Congenital anomalies of the kidneys and urinary tract (CAKUT) occur in 4.2-30/10,000 live births and are the most frequently detected congenital malformation, accounting for 20-30% of all anomalies diagnosed antenatally. These structural kidney and urinary tract malformations are the most common cause of chronic kidney disease (CKD) in children and young people, accounting for approximately half of those requiring dialysis or a kidney transplant.
CAKUT consists of a diverse group of structural malformations characterized by defects in embryonic development. They include renal parenchymal malformations (renal agenesis, hypodysplasia or cystic dysplasia), abnormalities in embryonic renal migration or fusion (ectopic, pelvic, or horseshoe kidney), collecting system defects (pelvi-ureteral junction obstruction [PUJO], duplex kidney, primary megaureter or vesicoureteral reflux [VUR]) and abnormalities of the lower urinary tract causing bladder dysfunction and/or obstruction (posterior urethral valves [PUV], prune belly syndrome and bladder exstrophy).
CAKUT usually occur in isolation, although multiple different malformations can sometimes be seen in the same individual. In a third of cases, CAKUT is associated with extra-renal features, including other congenital anomalies, diabetes or hearing impairment and may also be seen as part of a syndrome affecting multiple organ systems.
CAKUT can be diagnosed during antenatal ultrasound screening. Renal parenchymal malformations may present as absent, echogenic, cystic, or abnormally large or small kidneys. Lower urinary tract obstruction, most frequently associated with PUV in boys, manifests as bilateral hydroureteronephrosis and an enlarged proximal urethra and bladder (resulting in the classic ‘keyhole’ sign on ultrasound images).
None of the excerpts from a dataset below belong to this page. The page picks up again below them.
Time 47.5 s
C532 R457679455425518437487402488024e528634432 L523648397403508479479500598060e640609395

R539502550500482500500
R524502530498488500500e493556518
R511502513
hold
At the severe end of the spectrum, lack of functional kidney tissue, as is seen in renal agenesis, results in oligo- or anhydramnios (insufficient or absent amniotic fluid which is generated in part by foetal urine) and the characteristic facies, limb anomalies and pulmonary hypoplasia of the Potter sequence which is associated with significant perinatal mortality and morbidity.
In those not diagnosed antenatally, CAKUT may manifest as failure to thrive in infancy, recurrent urinary tract infections, voiding difficulties or as part of a CAKUT- associated syndrome. Adults with previously undiagnosed malformations may also present with abnormal urinalysis, kidney stones, hypertension, CKD or with an incidental finding on imaging. Once diagnosed the urinary tract can be further evaluated for associated complications such as voiding dysfunction (urodynamics), reflux (micturating cystogram), functional obstruction (MAG3 renogram) and scarring (DMSA) as indicated.
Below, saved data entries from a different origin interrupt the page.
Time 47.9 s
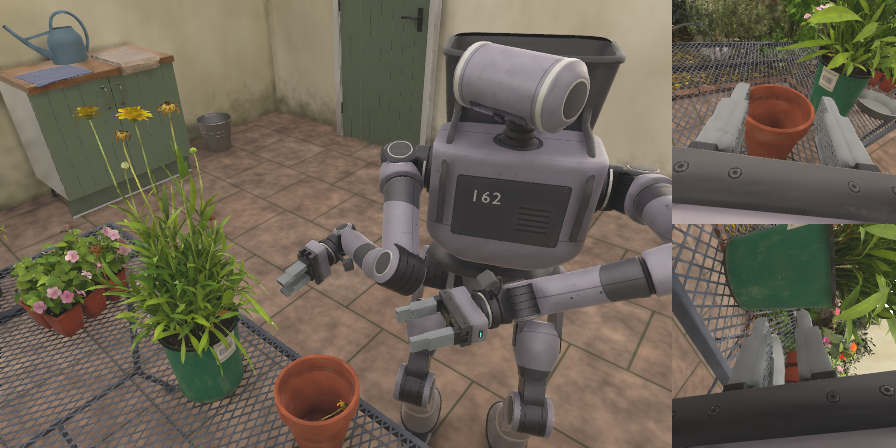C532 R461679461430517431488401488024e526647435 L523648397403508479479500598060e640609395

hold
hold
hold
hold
Genomic testing is available via the NHS Genomic Medicine Service for individuals with isolated CAKUT and a family history (first-degree relative) of CAKUT or unexplained kidney failure. This test looks for copy number variants (CNVs) – large sections of DNA that are deleted or duplicated e.g., 17q12 deletion which includes HNF1B. Those with a phenotype suggestive of a particular syndrome should undergo testing for that indication. Families with VUR, duplex kidney, PUV or bladder exstrophy are unlikely to have an underlying monogenic cause.
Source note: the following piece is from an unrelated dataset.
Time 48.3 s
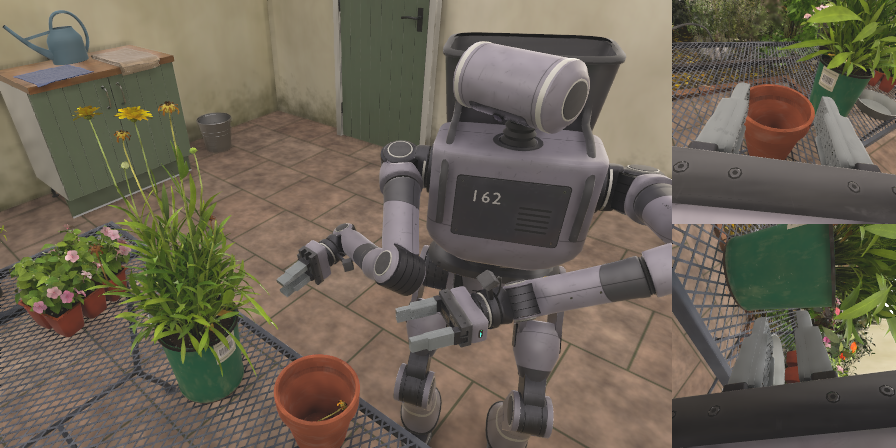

Surgical intervention may be needed to relieve obstruction or create a urinary diversion with the aim of maintaining a low-pressure reservoir and facilitating voiding and continence. Intermittent self-catheterisation may be needed if ongoing bladder dysfunction and prophylactic antibiotics may be given for recurrent urinary tract infections. Regular monitoring of blood pressure, proteinuria and kidney function is recommended to screen for the development of CKD and its associated complications.